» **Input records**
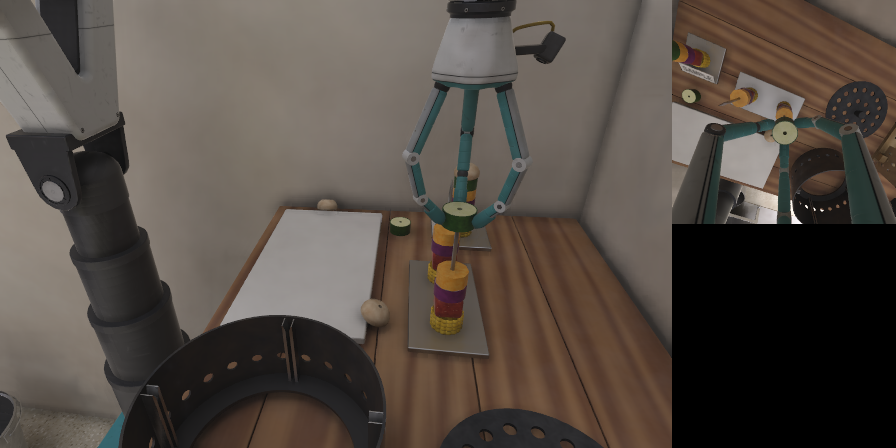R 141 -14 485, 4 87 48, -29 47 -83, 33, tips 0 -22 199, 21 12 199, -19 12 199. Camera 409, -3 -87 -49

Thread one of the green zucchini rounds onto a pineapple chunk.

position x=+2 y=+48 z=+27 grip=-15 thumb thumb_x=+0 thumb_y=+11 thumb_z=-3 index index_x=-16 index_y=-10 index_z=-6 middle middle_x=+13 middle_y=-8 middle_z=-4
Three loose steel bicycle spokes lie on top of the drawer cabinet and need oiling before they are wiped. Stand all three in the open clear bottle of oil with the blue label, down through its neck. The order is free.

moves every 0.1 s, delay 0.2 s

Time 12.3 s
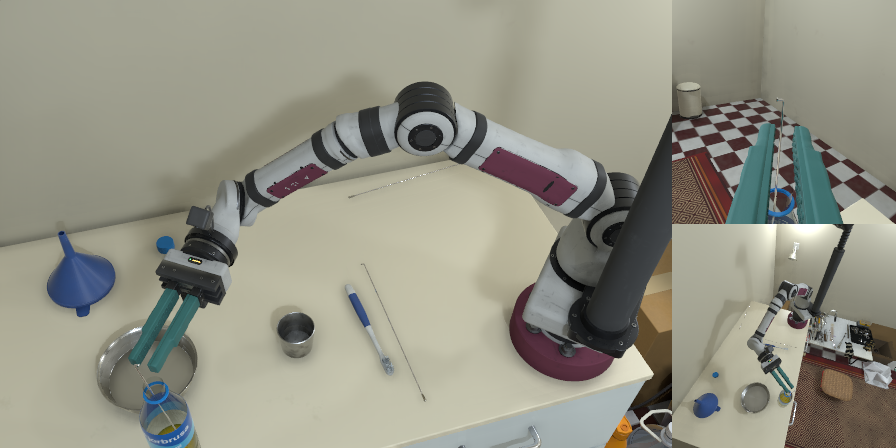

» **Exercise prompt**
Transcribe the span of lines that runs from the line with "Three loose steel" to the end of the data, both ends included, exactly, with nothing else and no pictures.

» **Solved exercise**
Three loose steel bicycle spokes lie on top of the drawer cabinet and need oiling before they are wiped. Stand all three in the open clear bottle of oil with the blue label, down through its neck. The order is free.

moves every 0.1 s, delay 0.2 s

Time 12.3 s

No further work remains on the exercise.